In the thermal runaway prevention assembly according to the present application, as shown in FIG. 5 , the thickness of the weak portion 11 is smaller than that of other parts of the fireproof board 1 , and the weak portion 11 is ruptured under a set pressure. Specifically, when the material of the weak part 11 is the same as the material of the fireproof board 1, the thickness of the weak part 11 can be made smaller than the thickness of other parts of the fireproof board 1, so that the weak part 11 is ruptured under the set pressure, and the pressure relief and The effect of releasing high temperature flame and high temperature material, when the material of the weak part 11 is different from the material of the fire board 1, the tensile strength of the weak part 11 is smaller than the tensile strength of other parts of the outer fire board It can be broken under constant pressure.

In the thermal runaway prevention assembly according to the present application, the thickness difference between the weak portion 11 and the fireproof board 1 is less than 10 mm. The thickness difference between the weak part 11 and the fireproof board 1 is limited to prevent the thickness difference between the two from being too large, so that the weak part 11 cannot be broken under the set pressure or the impact of high-temperature substances, and at the same time, the fireproof board 1 is prevented from being too thick, This leads to an increase in the production cost of the battery.

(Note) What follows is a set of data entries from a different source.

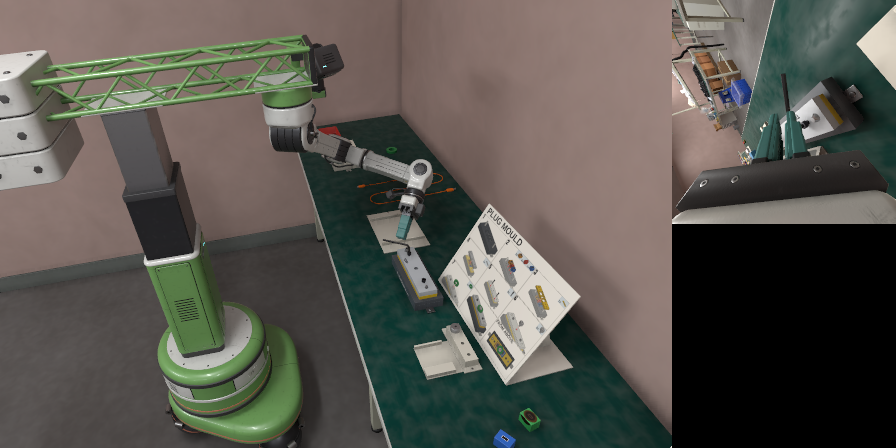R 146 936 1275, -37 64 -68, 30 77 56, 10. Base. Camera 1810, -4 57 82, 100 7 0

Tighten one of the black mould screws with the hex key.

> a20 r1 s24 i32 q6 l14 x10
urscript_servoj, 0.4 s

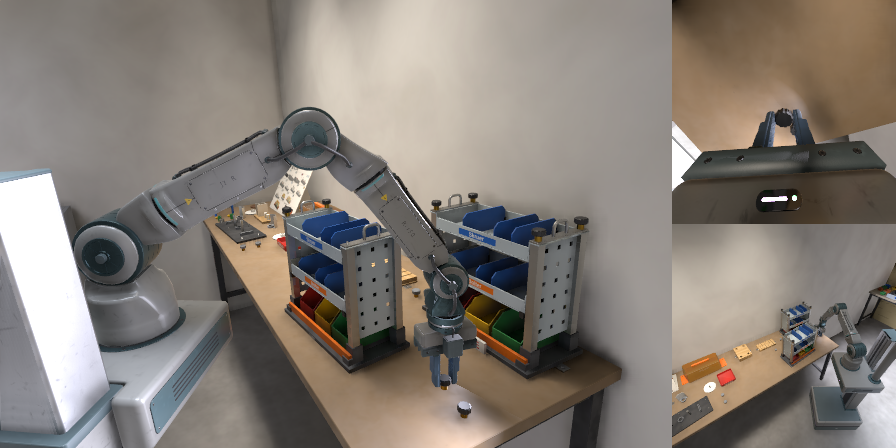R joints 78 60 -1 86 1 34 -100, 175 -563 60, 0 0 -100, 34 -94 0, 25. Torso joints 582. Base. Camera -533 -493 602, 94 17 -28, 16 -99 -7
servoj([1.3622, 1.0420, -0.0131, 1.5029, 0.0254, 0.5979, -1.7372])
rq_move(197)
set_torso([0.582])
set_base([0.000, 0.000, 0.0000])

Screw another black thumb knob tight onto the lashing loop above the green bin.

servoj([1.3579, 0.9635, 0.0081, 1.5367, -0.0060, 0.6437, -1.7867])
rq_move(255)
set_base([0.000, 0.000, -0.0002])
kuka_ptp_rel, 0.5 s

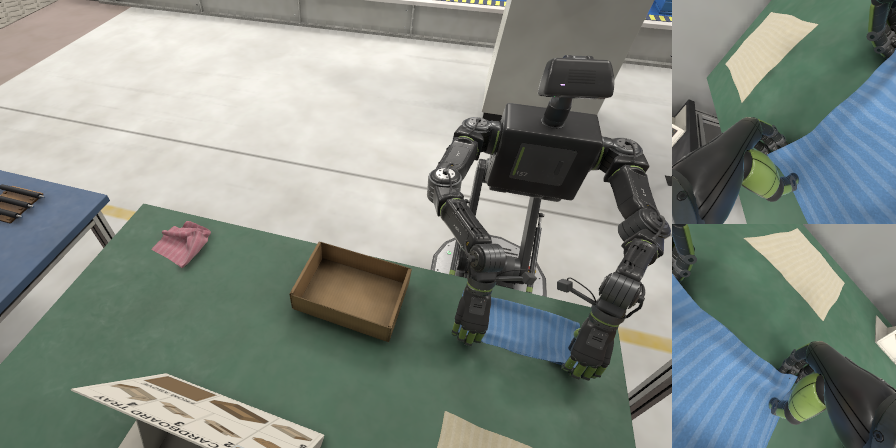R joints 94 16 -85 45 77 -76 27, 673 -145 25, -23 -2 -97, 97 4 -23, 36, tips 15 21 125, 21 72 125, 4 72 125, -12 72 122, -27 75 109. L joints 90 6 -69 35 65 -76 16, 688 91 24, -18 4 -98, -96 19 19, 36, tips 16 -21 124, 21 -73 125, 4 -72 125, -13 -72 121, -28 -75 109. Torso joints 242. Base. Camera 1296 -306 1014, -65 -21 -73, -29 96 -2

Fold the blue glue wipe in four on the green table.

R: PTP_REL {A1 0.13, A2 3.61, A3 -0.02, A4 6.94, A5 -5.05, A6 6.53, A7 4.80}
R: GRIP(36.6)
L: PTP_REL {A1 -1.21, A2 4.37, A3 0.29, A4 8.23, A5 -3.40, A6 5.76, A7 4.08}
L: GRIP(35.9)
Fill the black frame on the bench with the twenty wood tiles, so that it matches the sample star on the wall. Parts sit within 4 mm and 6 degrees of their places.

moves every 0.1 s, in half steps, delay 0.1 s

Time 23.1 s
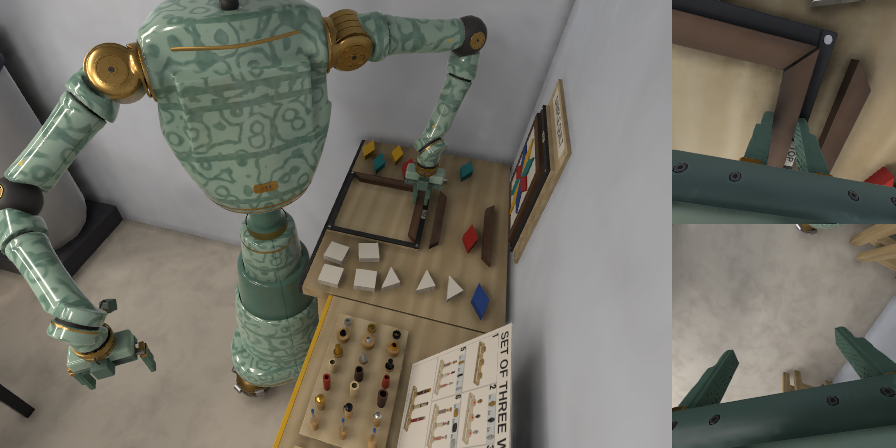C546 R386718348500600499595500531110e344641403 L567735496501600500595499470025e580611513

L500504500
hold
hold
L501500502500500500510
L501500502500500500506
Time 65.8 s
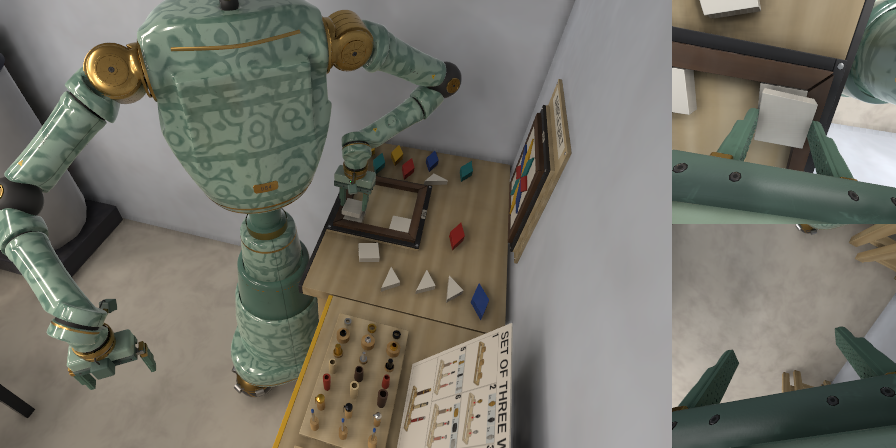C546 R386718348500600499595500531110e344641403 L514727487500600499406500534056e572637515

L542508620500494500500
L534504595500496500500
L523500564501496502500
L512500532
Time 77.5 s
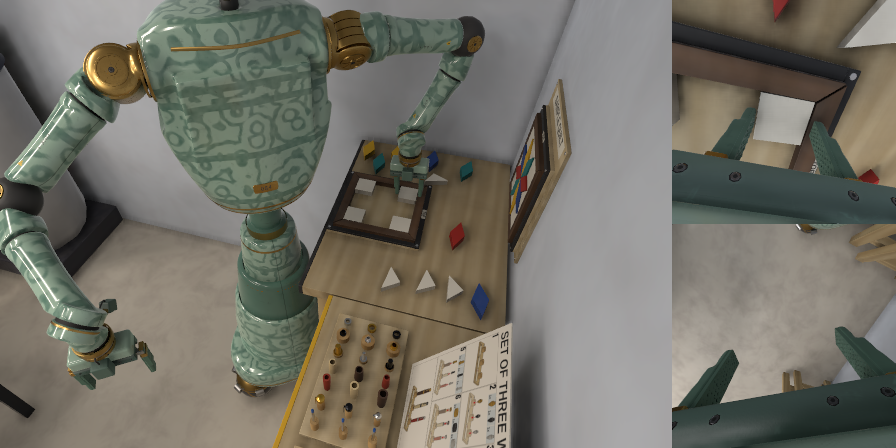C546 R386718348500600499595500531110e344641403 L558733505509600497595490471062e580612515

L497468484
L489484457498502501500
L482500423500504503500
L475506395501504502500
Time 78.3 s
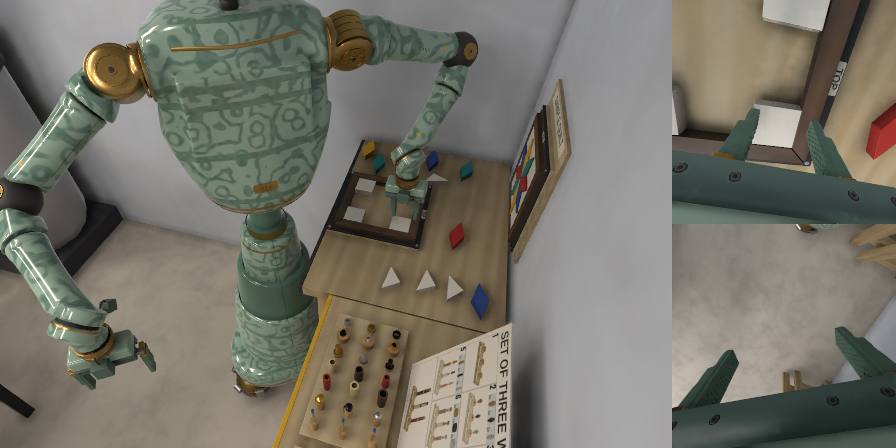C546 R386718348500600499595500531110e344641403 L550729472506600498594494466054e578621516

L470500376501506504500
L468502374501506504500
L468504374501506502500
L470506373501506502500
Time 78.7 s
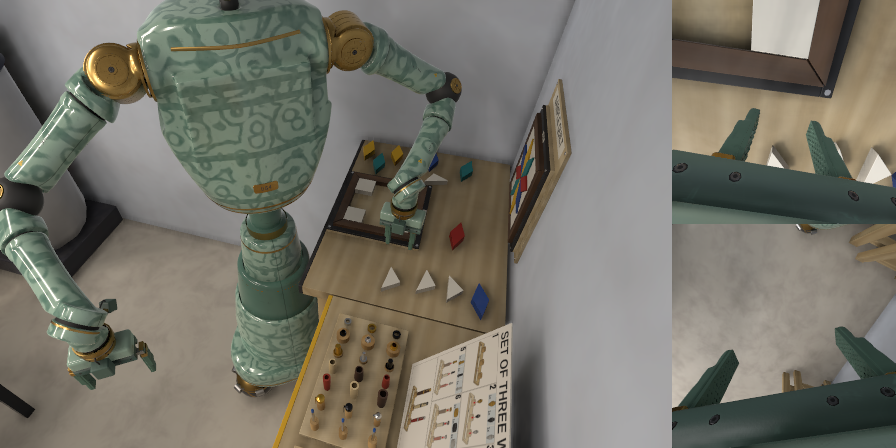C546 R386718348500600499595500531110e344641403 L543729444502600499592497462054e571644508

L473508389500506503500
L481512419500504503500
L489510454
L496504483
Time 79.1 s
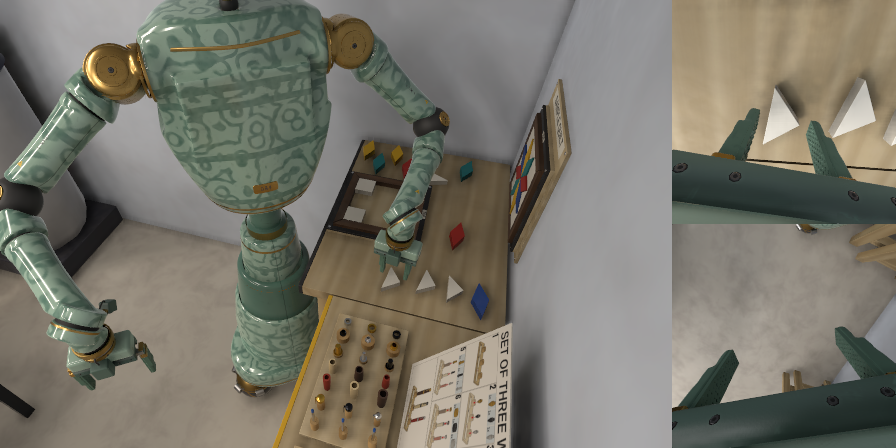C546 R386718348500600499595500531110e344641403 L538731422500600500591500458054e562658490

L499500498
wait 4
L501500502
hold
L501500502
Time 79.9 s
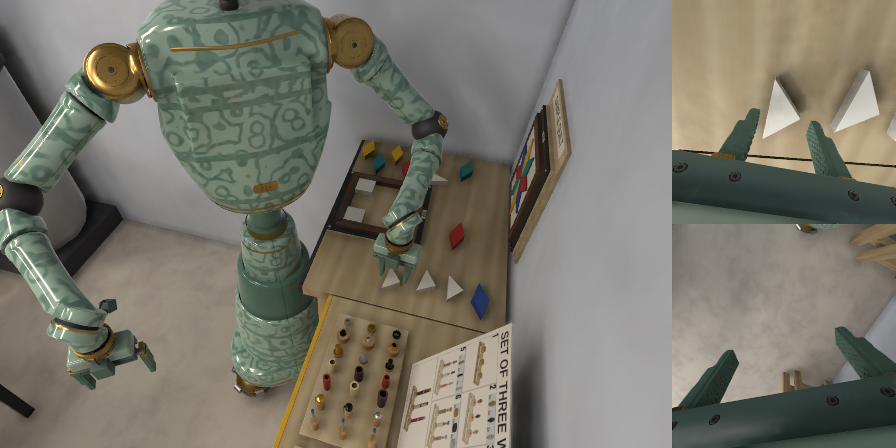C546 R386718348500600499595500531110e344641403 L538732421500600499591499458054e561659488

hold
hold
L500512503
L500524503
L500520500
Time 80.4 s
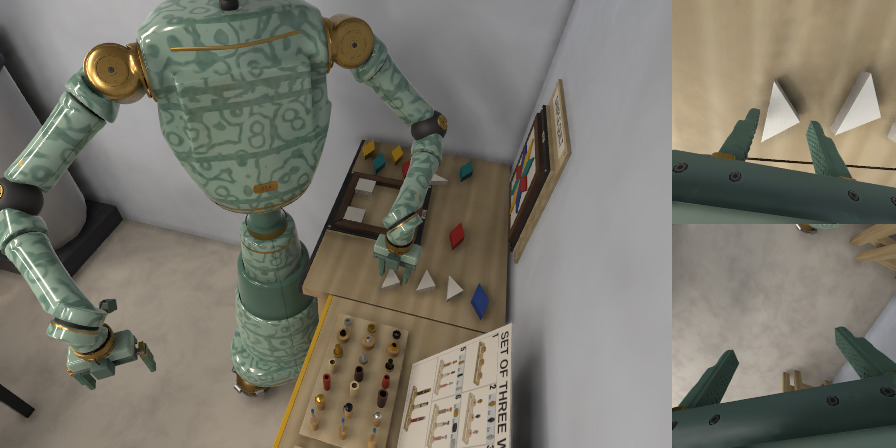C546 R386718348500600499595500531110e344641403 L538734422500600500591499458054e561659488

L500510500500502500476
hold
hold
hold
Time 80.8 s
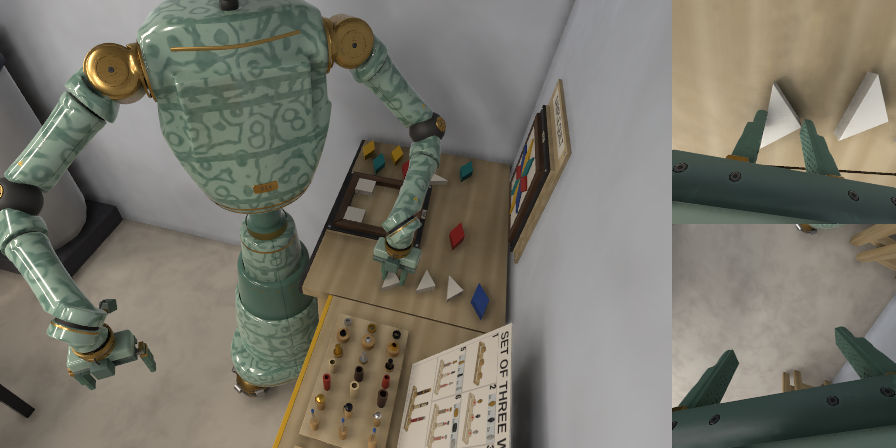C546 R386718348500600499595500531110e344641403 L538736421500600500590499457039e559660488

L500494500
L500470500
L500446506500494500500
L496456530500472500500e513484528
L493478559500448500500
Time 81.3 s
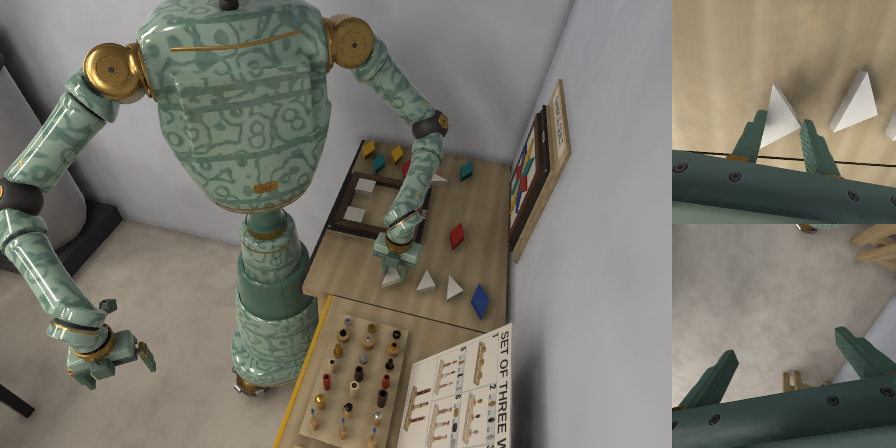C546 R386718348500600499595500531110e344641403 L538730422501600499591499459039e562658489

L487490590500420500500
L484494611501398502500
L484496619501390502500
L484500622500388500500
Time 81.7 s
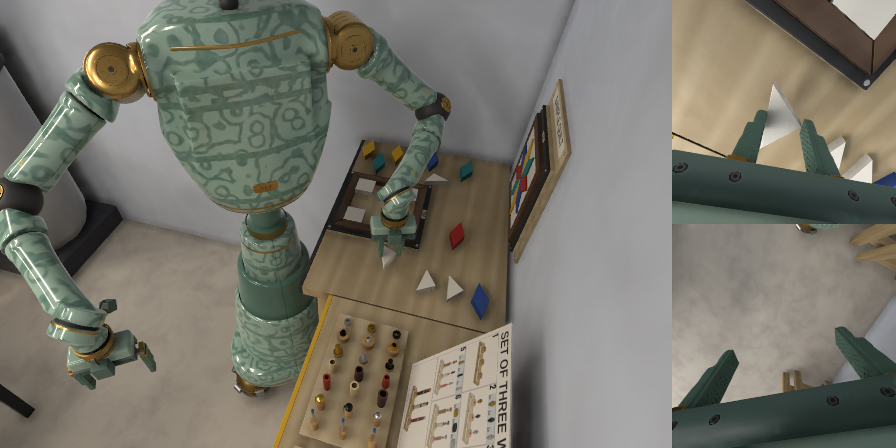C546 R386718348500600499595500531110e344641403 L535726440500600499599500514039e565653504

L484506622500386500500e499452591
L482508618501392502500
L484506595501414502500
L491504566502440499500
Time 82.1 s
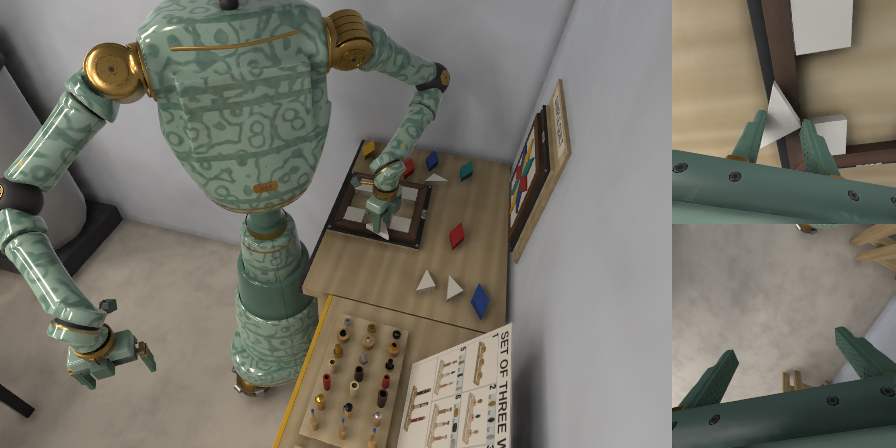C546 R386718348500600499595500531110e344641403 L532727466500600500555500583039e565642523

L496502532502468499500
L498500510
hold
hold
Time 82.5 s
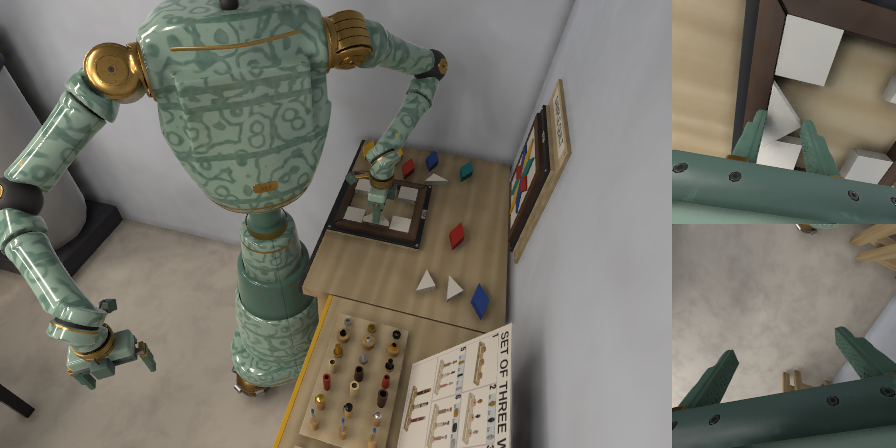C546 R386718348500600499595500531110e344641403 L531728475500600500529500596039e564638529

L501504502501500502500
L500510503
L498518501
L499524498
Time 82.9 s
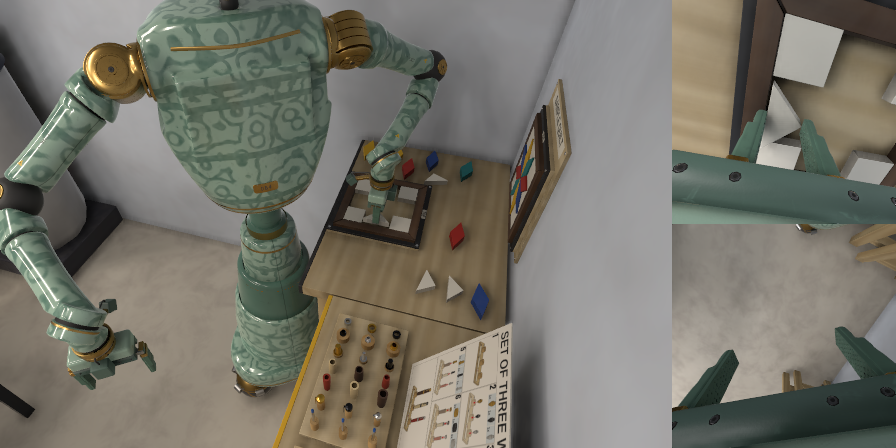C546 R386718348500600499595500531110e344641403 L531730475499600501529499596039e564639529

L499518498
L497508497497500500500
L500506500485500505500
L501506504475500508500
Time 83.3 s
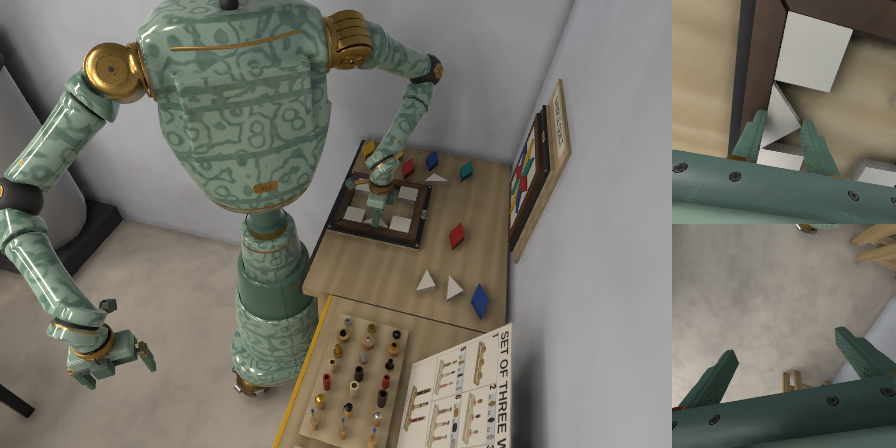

In the thermal runaway prevention assembly according to the present application, as shown in FIG. 4 , the first protective wall 111 is disposed on the lower surface of the fireproof board 2 , the first protective wall 111 is disposed around the weak portion 11 , and the second protective wall 201 is disposed on the line On the upper surface of the bundle plate 2 , the second protective wall 201 is arranged around the through hole 20 . Specifically, the first protective wall 111 is disposed around the weak portion 11, and the second protective wall 201 is disposed around the through hole 20. When the thermal runaway occurs in the battery cell, the first protective wall 111 and the second protective wall 201 can withstand high temperature, so that the The function of enclosing the periphery of the flame limits the flame in the protective wall and prevents the flame from overflowing from the fire escape to other parts of the harness board 2 .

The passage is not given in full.